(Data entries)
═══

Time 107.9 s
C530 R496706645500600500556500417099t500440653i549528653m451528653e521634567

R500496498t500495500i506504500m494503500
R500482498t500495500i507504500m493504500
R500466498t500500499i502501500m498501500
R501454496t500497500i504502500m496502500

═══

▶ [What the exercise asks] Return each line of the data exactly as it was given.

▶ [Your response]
Time 107.9 s
C530 R496706645500600500556500417099t500440653i549528653m451528653e521634567

R500496498t500495500i506504500m494503500
R500482498t500495500i507504500m493504500
R500466498t500500499i502501500m498501500
R501454496t500497500i504502500m496502500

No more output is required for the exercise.